Salah satu merek rokok yang baru bernama PSG list Gold dan putih. Informasinya, rokok tanpa pita cukai tersebut belum begitu lama beredar di Kepri. Hal ini dikatakan Zuan Selaku Sekretaris Jendral DPD IYC Kepri kepada tim media terbaiknews.com, pada Selasa (02/12).

Untuk menekan membludaknya rokok ilegal di kepri diminta kepada Kanwil Direktorat Jenderal Bea dan Cukai (DJBC) Khusus Kepri untuk menggempur rokok tersebut agar tidak semakin meluas peredaranya yang berdampak kepada industri rokok dalam negeri serta dapat mengurangi pendapatan dari sektor cukai.

“Ya saya berharap kepada Kanwil DJBC Khusus Kepri beserta jajaranya agar serius menggempur rokok tanpa pita cukai, artinya rokok ilegal yang sudah lama beredar cukup membuat negara rugi dan membuat beacukai kelimpungan untuk membasminya sekarang muncul lagi rokok dengan merek yang baru yakni PSG dan Hmild artinya sebelum rokok tersebut beredar luas (masif) selayaknya beacukai melakukan tindakan penegahan dengan menggelar razia besar-besaran,” ucap Zuan.

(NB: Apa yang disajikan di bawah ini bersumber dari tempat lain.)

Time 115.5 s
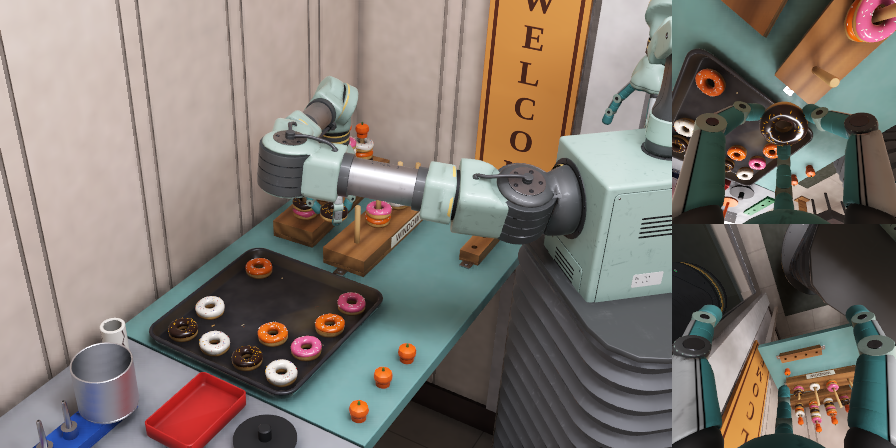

” Kita masih yakin Kanwil DJBC Khusus Kepri bakal mampu untuk menggempur rokok ilegal merek PSG dan Hmild tersebut, pasalnya mudah di dapat di kedai – kedai maupun warung, Ya tinggal perintahkan saja anggotanya razia, tetapi razianya dengan sungguh- sungguh jangan hanya serimonial saja, hasilnya tidak akan maksimal dalam memberengus peredaran rokok merek PSG tersebut,” sambungnya.